Währen der erste Typ zielstrebig und diszipliniert durch die Welt geht, ist der zweite eher ein Freigeist, der das Leben in vollen Zügen ausschöpfen möchte. Beide sind vollkommen in Ordnung in ihrer losgelösten alleinstehenden Variante. Doch kombiniert können sie uns noch viel mehr Vorteile bringen. Denn auch wenn wir für die Welt nach uns eine Menge Errungenschaften vorweisen können und dafür geschätzt werden, ist es natürlich schön, auch die soziale und freudige Komponente im Hier und Jetzt mit einzubeziehen, in der wir uns an den schönen Momenten mit anderen erfreuen.
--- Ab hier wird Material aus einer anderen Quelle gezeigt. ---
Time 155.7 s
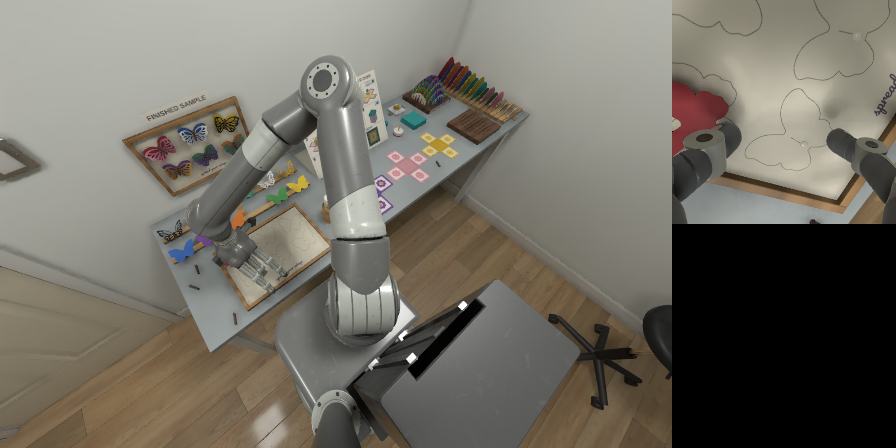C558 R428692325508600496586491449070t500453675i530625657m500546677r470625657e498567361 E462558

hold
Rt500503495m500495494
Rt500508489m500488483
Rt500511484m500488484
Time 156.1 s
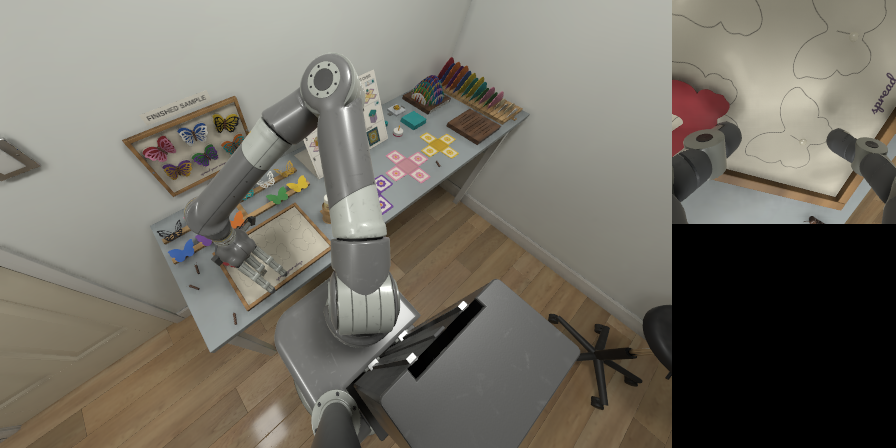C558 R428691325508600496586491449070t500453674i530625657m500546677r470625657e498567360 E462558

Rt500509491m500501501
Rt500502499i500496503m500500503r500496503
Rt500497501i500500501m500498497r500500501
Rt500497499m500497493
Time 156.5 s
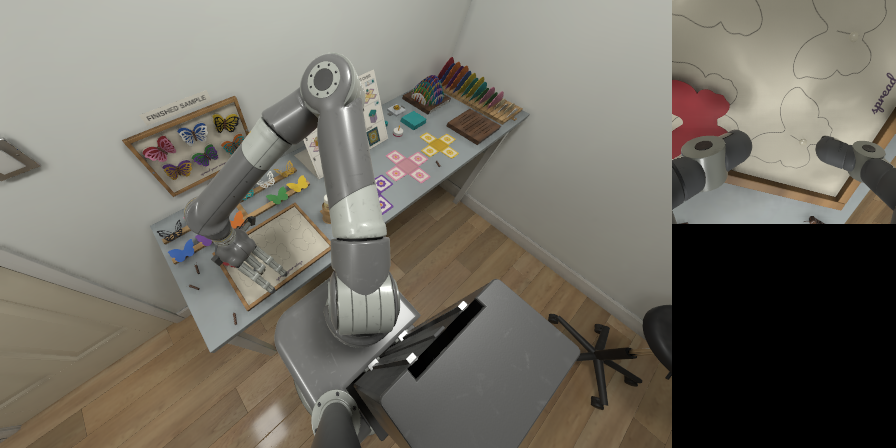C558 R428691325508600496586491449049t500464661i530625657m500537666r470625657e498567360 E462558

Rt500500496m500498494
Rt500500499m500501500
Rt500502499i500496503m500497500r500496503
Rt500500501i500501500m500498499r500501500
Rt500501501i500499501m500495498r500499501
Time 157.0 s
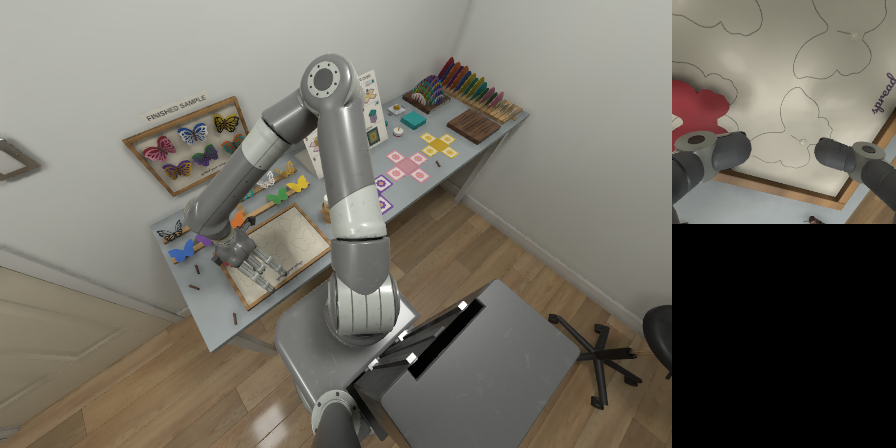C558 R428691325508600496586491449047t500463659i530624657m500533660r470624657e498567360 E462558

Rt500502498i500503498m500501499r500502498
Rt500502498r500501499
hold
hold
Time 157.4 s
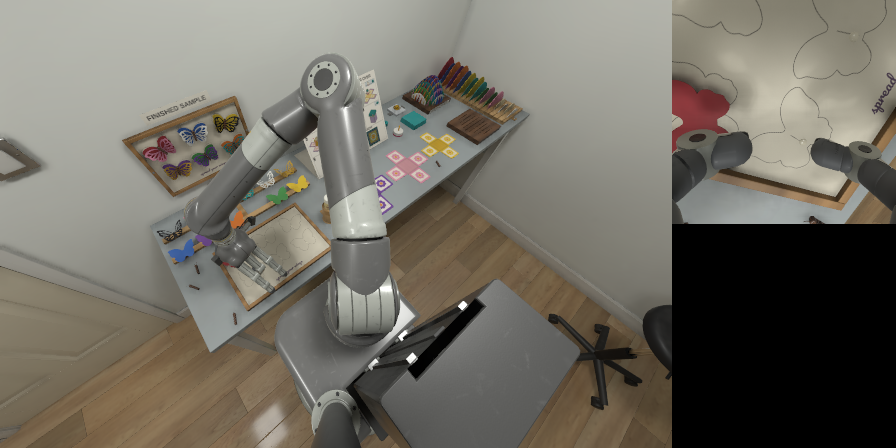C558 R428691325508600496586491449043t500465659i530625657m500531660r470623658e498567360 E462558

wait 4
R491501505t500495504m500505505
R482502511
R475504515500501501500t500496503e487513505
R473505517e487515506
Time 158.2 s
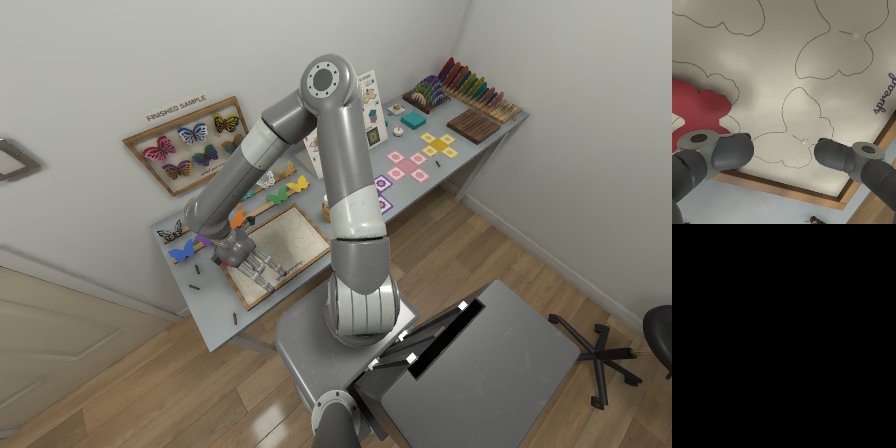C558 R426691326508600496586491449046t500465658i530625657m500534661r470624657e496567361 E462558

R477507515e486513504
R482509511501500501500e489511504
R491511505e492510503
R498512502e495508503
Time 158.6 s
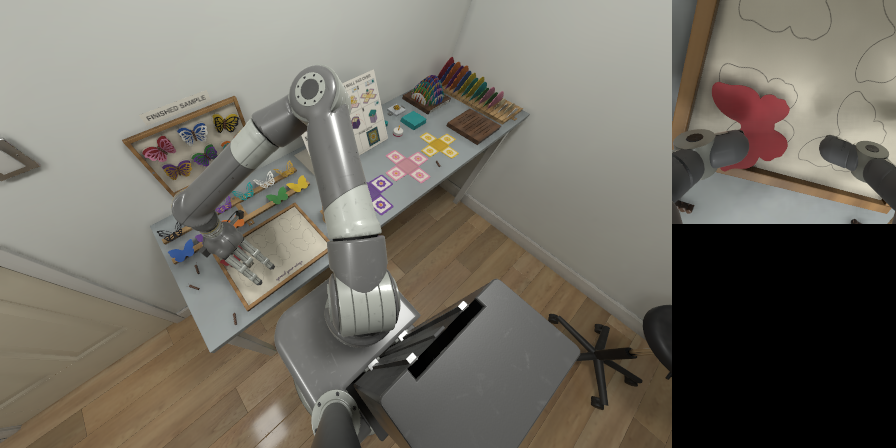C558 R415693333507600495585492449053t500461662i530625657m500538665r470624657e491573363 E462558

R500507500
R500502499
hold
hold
Um zu prüfen, ob du mal wieder eine Pause machen und mehr Zeit mit dir oder deinen Freund:innen verbringen solltest, kannst du dir die folgenden Fragen stellen:

Fühlst du dich, als müsstest du dich konstant beschäftigen?
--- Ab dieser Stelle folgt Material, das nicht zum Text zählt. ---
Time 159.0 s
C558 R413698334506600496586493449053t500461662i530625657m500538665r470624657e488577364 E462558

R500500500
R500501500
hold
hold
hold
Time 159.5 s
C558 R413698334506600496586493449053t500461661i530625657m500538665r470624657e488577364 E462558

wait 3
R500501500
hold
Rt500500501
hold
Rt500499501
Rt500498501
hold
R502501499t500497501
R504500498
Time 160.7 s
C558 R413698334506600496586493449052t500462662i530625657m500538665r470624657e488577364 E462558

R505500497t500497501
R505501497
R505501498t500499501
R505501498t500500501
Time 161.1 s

Manchmal ist es an der Zeit, einfach nichts zu tun oder unfassbar unproduktiv zu sein – viele Menschen können diese "Nutzlosigkeit" wertschätzen, die andere in solchen Momenten empfinden. Für andere Personen ist es allerdings schwierig, alles liegen zu lassen. Doch es muss nicht direkt eine ganze Stunde sein. Wenn dich dieser Punkt betrifft, kannst du auch klein anfangen. Beispielsweise indem du dir einen Eiskaffee für den Sommer fertig machst und dich mit etwas Musik auf den Ohren auf den Balkon, in den Garten oder in das Wohnzimmer setzt – und dich einfach mal in Entspannung übst.

Wünschst du dir stets Ergebnisse zu sehen?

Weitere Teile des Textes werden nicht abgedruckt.